FIG. 13 illustrates a method for creating a point cloud in two dimensions. The method can be extended in a third, perpendicular dimension to accommodate 3-D images, but is illustrated in 2-D for simplicity. A perpendicular grid 460 representing x and y directions (in 3-D, a z-direction is also used) is superimposed on an image 462 of a component, which in this example, is shown as an irregularly shaped image. The point cloud is determined as a set of points 464 that correspond to intersections of boundaries of contrasting regions 466, 468 with grid 460.
FIG. 14 is an illustration of an image 500 of a portion of an assembled engine. In the exemplary embodiment, a computer, for example, computer 12 (shown in FIG. 1) is configured to produce 100 (shown in FIG. 3) image 500 of at least a portion of the assembly being examined using the systems and methods described herein. Computer 12 is further configured to isolate a portion of the assembly, for example, to isolate a set of gears 510. Set of gears 510 includes first gear 512, second gear 514, third gear 516, fourth gear 518, fifth gear 520, and sixth gear 522. Producing 100 (shown in FIG. 3) image 500, and comparing it to a CAD model facilitates detecting not only anomalies in each individual component of the assembly (i.e., first, second, third, fourth, fifth, and sixth gears 512, 514, 516, 518, 520, and 522), but also anomalies in a position of the individual components relative to other individual components, anomalies in a position of each individual component within the assembly, and the presence of foreign objects within the assembly.
More specifically, the exemplary embodiment, the systems and methods described herein facilitate determining if the relative positions of first gear 512 and second gear 514 correspond to the relative positions of first gear 512 and second gear 514 as shown in a CAD model of gear set 510. The systems and methods described herein also facilitate detecting the presence of a foreign object in the assembly, for example, a loose piece of metal that may damage first, second, third, fourth, fifth, or sixth gear 512, 514, 516, 518, 520, or 522 if not removed before operation of gear set 510.
The systems and methods described herein can be used to detect anomalies in assembled aircraft engines, including, but not limited to inspection of tip clearances, stator vane rigging, and sensor placement within an engine. By cutting various angled cross sections through an engine center line 530 (shown in FIG. 6), a straightness or run out of rotating components may be evaluated. The systems and methods described herein produce a full 3-D model of the engine, and multiple geometric features may be extracted from the 3-D model. Although the system and methods described herein are particularly suitable for aircraft engines, their uses are not limited to aircraft engines and may be used to examine other types of engines as well as assemblies unrelated to aviation. It will be appreciated that systems and methods described herein facilitate production of quality complex assemblies in a reliable and cost effective manner.
This written description uses examples to disclose the invention, including the best mode, and also to enable any person skilled in the art to practice the invention, including making and using any devices or systems and performing any incorporated methods. The patentable scope of the invention is defined by the claims, and may include other examples that occur to those skilled in the art. Such other examples are intended to be within the scope of the claims if they have structural elements that do not differ from the literal language of the claims, or if they include equivalent structural elements with insubstantial differences from the literal languages of the claims.

Claims

1. A method for non-destructive examination of components within an assembly, said method comprising:

producing an image of at least a portion of the assembly;

extracting a point cloud of the image;

registering the point cloud to a CAD coordinate system;

determining points in the point cloud of the image that are more than a selected distance from surfaces on a corresponding CAD model utilizing the same CAD coordinate system; and

utilizing the determined points to detect the presence of anomalies within the assembly.

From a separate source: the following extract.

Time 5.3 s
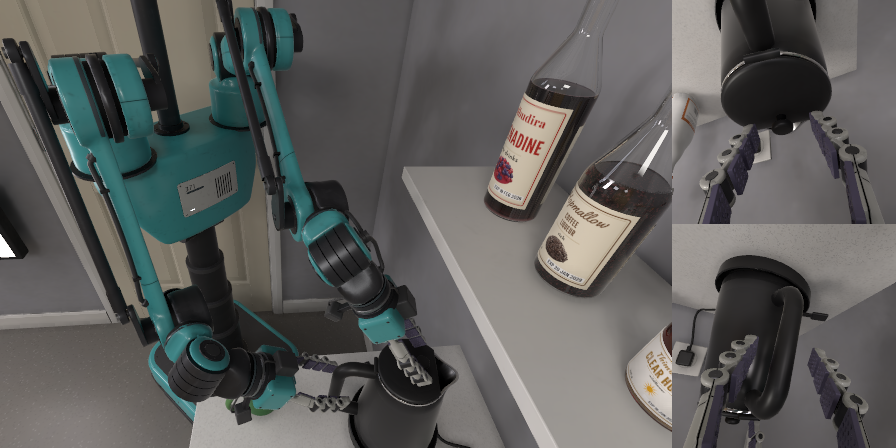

2. A method in accordance with claim 1 wherein producing the image of at least a portion of the assembly comprises producing a 3-D image of a plurality of engine components.

3. A method in accordance with claim 2 wherein producing a 3-D image of a plurality of engine components comprises producing a 3-D image of at least one of a stator vane rigging, a turbine blade tip, and a sensor.

4. A method in accordance with claim 2 wherein determining points in the point cloud of the image that are more than a selected distance from surfaces on the CAD model facilitates detecting at least one of an anomaly in a distance between the plurality of engine components, an anomaly in a position of a component within the engine, and the presence of a foreign object within the engine.

5. A method in accordance with claim 1 further comprising presenting an image of anomalies to an operator.

6. A method in accordance with claim 1 wherein producing the image comprises producing a computed tomographic (CT) image of the portion of the assembly.

7. A method in accordance with claim 6 wherein said CT image is at least one of a helically scanned image and a volumetric helically scanned image.

8. A method in accordance with claim 1 further comprising setting variable thresholds for extracting said point clouds and tolerances for selecting distance.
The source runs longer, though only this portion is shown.